Since Capistrano keeps its own history of past deployments, we need to
tell it how many to keep. Three should be enough; that gives us the
ability to roll back to the previous commit if our deploy goes wrong,
plus an extra revision again for peace of mind. We also tell Capistrano
here that, after deploying, we should clean up old releases, leaving
just three.

after :deploy, "compass:compile"
after :deploy, "admin:restart"

Here, I’ve defined some tasks that should run after each deployment. In
this fictional project, I’ve assumed that we’ll need to compile Compass
and then restart some server software, so these are the two tasks that
we run after the deploy task is complete.

Defining these tasks is quite simple. Here’s what the compass:compile
task might look like:

namespace :compass do
    task :compile do
        run "cd #{deploy_to}/current/web && compass compile"
    end
end

Our namespace is the first part of our command; it lets us group
similar tasks together. Then we define our task. Here, there’s nothing
more to our task than running a couple of commands on the remote server,
so we use run to do exactly that: we change into the “web” directory
of the current release, and then compile compass.

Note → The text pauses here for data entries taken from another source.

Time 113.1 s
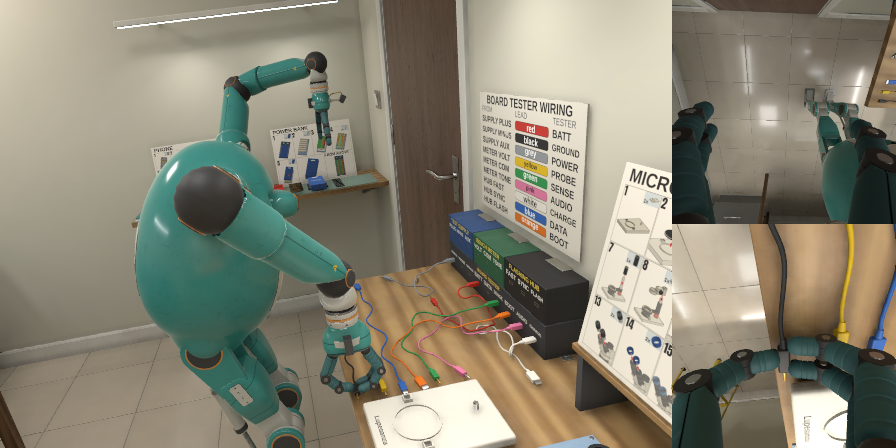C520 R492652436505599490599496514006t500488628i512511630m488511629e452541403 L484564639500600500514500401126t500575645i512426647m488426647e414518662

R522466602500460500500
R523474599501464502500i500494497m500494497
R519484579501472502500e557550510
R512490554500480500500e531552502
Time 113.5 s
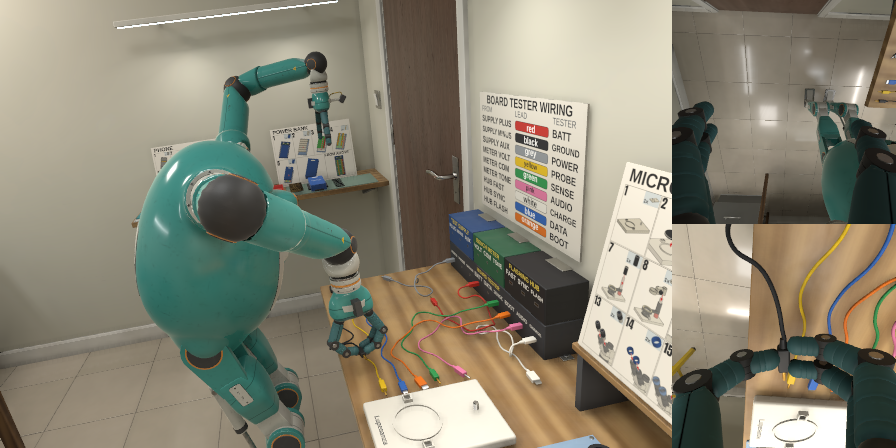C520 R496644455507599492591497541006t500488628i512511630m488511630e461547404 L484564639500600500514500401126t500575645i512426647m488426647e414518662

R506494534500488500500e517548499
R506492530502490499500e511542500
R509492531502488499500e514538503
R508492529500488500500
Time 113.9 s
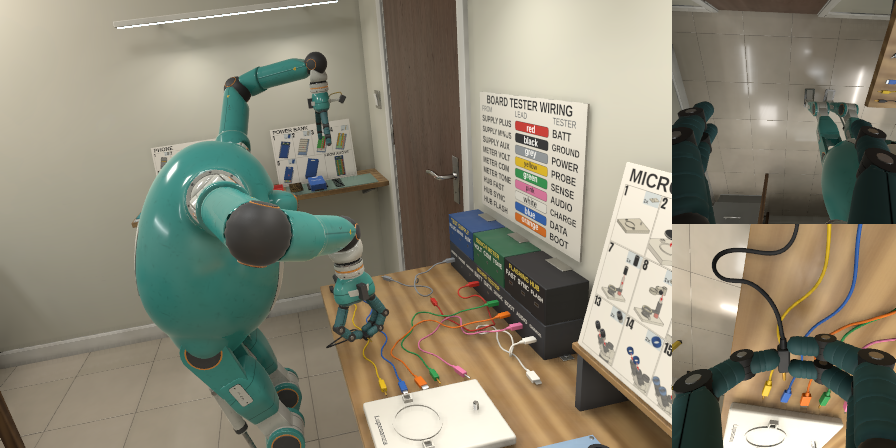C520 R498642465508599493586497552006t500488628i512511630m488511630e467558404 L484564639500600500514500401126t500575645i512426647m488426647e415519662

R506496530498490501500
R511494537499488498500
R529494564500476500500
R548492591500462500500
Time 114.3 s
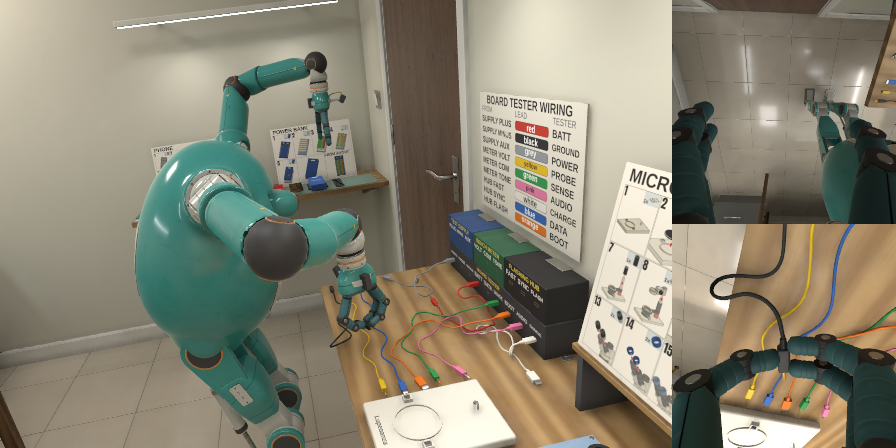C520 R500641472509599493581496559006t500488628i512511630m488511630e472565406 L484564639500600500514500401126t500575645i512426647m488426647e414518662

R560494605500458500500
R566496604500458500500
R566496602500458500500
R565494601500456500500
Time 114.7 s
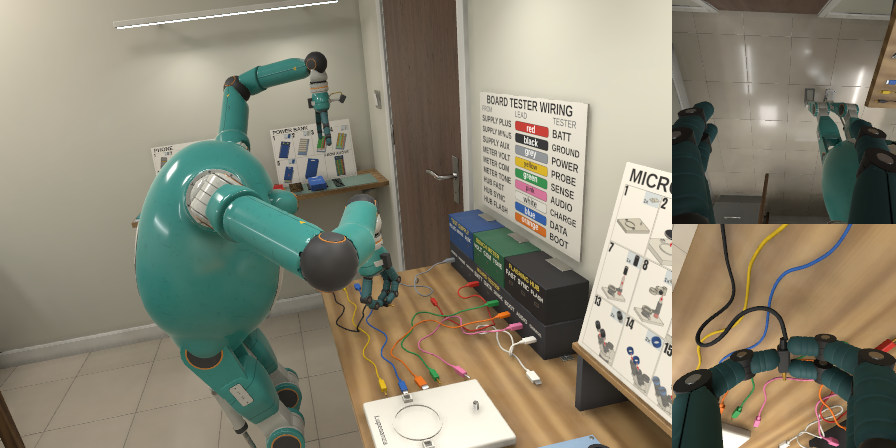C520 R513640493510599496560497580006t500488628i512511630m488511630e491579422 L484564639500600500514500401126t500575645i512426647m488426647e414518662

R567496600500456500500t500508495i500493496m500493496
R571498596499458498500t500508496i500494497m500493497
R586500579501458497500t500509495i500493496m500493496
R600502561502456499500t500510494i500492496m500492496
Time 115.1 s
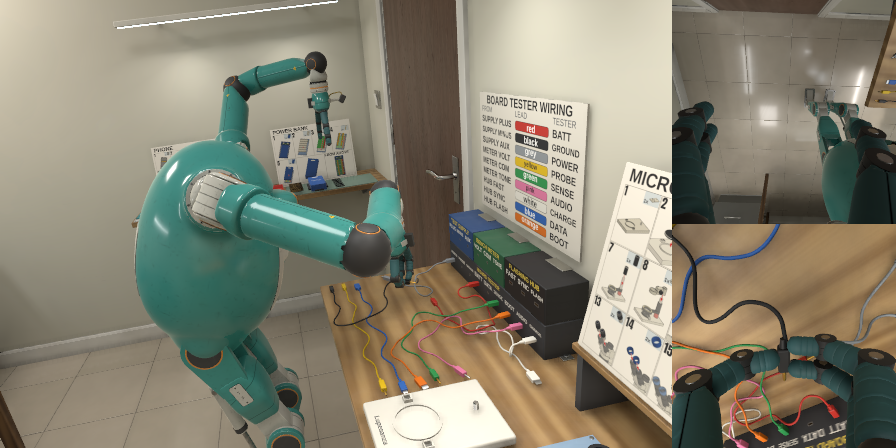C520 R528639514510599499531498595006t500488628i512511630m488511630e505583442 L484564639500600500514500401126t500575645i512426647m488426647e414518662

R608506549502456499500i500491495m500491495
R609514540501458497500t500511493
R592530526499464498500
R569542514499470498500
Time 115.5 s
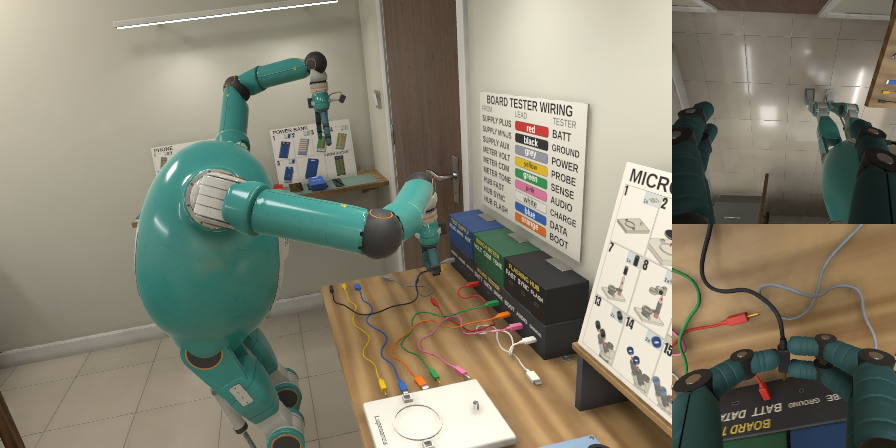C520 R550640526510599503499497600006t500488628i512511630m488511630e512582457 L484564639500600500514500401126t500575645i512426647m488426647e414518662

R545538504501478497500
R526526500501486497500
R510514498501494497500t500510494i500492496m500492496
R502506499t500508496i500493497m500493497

It should hopefully seem clear, even from this incredibly basic
explanation, that Capistrano tasks are enormously flexible; anything you
might conceivably do repeatedly on a server can be automated, which has
huge benefits anyway but becomes a life-saver if you’re dealing with
deploying to multiple servers.

Better living through deployment

If nothing else, I hope this article has made you think a little about
your deployment process. Is it robust enough? If you had to add a second
webserver into your infrastructure for performance reasons, could you
scale the process easily, or would you be doubling your work? If
a deployment went wrong, how painful — or even possible — would it
be to go back to the previous version?

What process you end up choosing depends on so many factors. The size of
your team, and of your codebase (or codebases); the size of your server
infrastructure; the criticality of what you’re deploying.

Whatever you end up doing, though, you can feel safe in the knowledge
that Git will scale with you; whether you’re deploying your personal
blog or a million-user web app, Git can cope.